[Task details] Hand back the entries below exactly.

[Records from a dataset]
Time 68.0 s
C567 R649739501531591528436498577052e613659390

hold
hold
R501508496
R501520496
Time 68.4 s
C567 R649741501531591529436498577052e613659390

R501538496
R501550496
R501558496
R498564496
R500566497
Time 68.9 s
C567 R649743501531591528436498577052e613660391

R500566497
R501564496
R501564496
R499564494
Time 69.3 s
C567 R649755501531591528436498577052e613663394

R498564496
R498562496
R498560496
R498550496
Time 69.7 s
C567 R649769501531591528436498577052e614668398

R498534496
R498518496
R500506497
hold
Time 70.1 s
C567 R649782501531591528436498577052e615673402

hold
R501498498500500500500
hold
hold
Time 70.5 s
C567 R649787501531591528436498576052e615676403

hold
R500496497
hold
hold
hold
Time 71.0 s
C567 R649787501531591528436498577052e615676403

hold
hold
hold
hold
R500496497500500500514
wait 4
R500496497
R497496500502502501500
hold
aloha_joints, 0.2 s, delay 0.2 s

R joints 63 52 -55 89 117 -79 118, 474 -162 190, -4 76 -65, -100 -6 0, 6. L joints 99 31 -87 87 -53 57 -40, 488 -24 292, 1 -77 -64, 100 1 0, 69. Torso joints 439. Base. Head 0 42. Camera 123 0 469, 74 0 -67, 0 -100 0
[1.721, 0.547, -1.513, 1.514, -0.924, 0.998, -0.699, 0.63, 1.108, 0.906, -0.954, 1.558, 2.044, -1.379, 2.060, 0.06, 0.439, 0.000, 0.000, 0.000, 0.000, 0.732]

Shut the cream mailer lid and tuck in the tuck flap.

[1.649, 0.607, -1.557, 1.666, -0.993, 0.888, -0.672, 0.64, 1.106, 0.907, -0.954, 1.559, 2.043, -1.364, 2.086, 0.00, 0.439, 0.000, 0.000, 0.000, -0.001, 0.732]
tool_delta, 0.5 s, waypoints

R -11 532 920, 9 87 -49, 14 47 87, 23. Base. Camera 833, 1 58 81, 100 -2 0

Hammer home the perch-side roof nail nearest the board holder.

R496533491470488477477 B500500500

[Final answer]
Time 68.0 s
C567 R649739501531591528436498577052e613659390

hold
hold
R501508496
R501520496
Time 68.4 s
C567 R649741501531591529436498577052e613659390

R501538496
R501550496
R501558496
R498564496
R500566497
Time 68.9 s
C567 R649743501531591528436498577052e613660391

R500566497
R501564496
R501564496
R499564494
Time 69.3 s
C567 R649755501531591528436498577052e613663394

R498564496
R498562496
R498560496
R498550496
Time 69.7 s
C567 R649769501531591528436498577052e614668398

R498534496
R498518496
R500506497
hold
Time 70.1 s
C567 R649782501531591528436498577052e615673402

hold
R501498498500500500500
hold
hold
Time 70.5 s
C567 R649787501531591528436498576052e615676403

hold
R500496497
hold
hold
hold
Time 71.0 s
C567 R649787501531591528436498577052e615676403

hold
hold
hold
hold
R500496497500500500514
wait 4
R500496497
R497496500502502501500
hold
aloha_joints, 0.2 s, delay 0.2 s

R joints 63 52 -55 89 117 -79 118, 474 -162 190, -4 76 -65, -100 -6 0, 6. L joints 99 31 -87 87 -53 57 -40, 488 -24 292, 1 -77 -64, 100 1 0, 69. Torso joints 439. Base. Head 0 42. Camera 123 0 469, 74 0 -67, 0 -100 0
[1.721, 0.547, -1.513, 1.514, -0.924, 0.998, -0.699, 0.63, 1.108, 0.906, -0.954, 1.558, 2.044, -1.379, 2.060, 0.06, 0.439, 0.000, 0.000, 0.000, 0.000, 0.732]

Shut the cream mailer lid and tuck in the tuck flap.

[1.649, 0.607, -1.557, 1.666, -0.993, 0.888, -0.672, 0.64, 1.106, 0.907, -0.954, 1.559, 2.043, -1.364, 2.086, 0.00, 0.439, 0.000, 0.000, 0.000, -0.001, 0.732]
tool_delta, 0.5 s, waypoints

R -11 532 920, 9 87 -49, 14 47 87, 23. Base. Camera 833, 1 58 81, 100 -2 0

Hammer home the perch-side roof nail nearest the board holder.

R496533491470488477477 B500500500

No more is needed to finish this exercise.